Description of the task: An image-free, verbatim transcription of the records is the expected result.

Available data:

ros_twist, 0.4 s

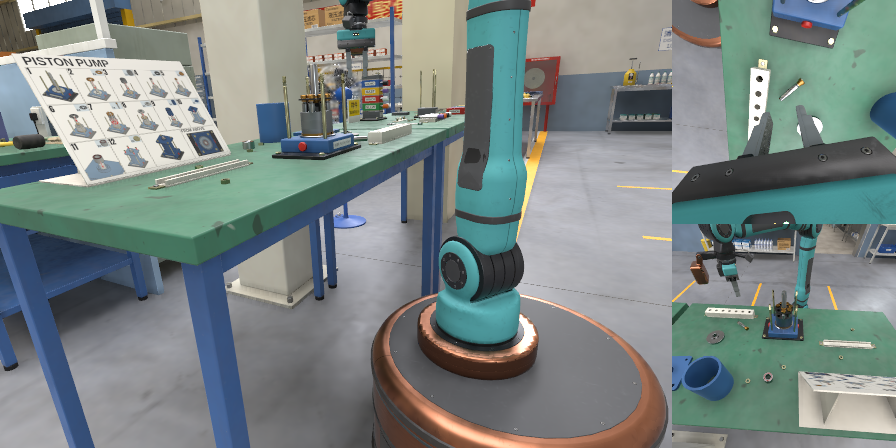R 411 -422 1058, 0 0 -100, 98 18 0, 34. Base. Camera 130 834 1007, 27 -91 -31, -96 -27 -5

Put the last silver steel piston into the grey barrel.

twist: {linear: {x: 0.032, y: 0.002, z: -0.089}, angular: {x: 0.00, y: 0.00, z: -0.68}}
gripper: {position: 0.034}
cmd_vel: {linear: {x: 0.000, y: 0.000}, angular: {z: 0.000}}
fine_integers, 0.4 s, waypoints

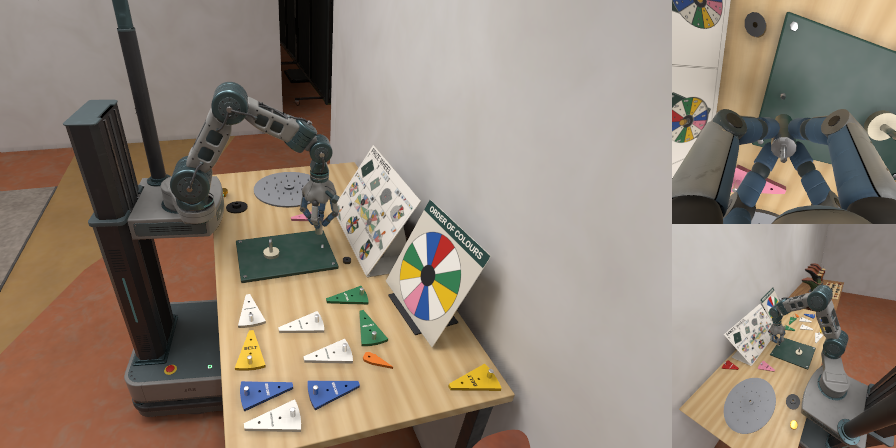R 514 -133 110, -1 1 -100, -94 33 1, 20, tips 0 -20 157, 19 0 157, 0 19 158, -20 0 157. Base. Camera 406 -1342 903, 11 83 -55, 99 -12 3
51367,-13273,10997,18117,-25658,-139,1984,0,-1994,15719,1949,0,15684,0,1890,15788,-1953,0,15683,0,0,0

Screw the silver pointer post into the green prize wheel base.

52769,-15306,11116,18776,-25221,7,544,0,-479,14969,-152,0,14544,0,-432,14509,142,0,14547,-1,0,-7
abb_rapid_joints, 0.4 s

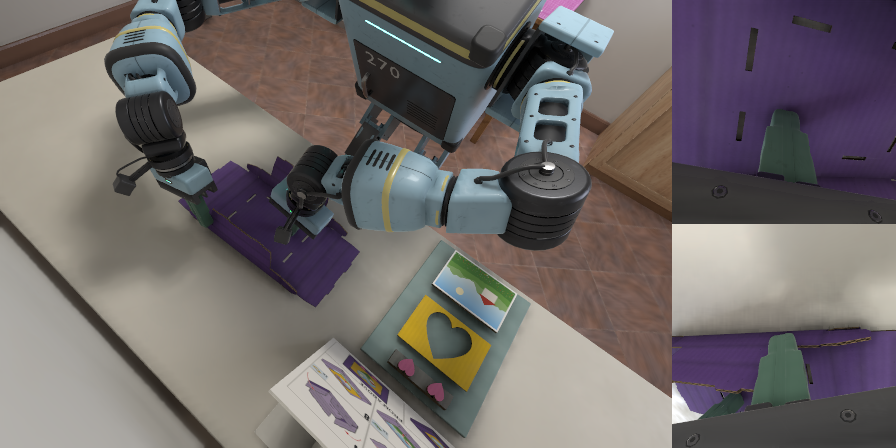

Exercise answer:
ros_twist, 0.4 s

R 411 -422 1058, 0 0 -100, 98 18 0, 34. Base. Camera 130 834 1007, 27 -91 -31, -96 -27 -5

Put the last silver steel piston into the grey barrel.

twist: {linear: {x: 0.032, y: 0.002, z: -0.089}, angular: {x: 0.00, y: 0.00, z: -0.68}}
gripper: {position: 0.034}
cmd_vel: {linear: {x: 0.000, y: 0.000}, angular: {z: 0.000}}
fine_integers, 0.4 s, waypoints

R 514 -133 110, -1 1 -100, -94 33 1, 20, tips 0 -20 157, 19 0 157, 0 19 158, -20 0 157. Base. Camera 406 -1342 903, 11 83 -55, 99 -12 3
51367,-13273,10997,18117,-25658,-139,1984,0,-1994,15719,1949,0,15684,0,1890,15788,-1953,0,15683,0,0,0

Screw the silver pointer post into the green prize wheel base.

52769,-15306,11116,18776,-25221,7,544,0,-479,14969,-152,0,14544,0,-432,14509,142,0,14547,-1,0,-7
abb_rapid_joints, 0.4 s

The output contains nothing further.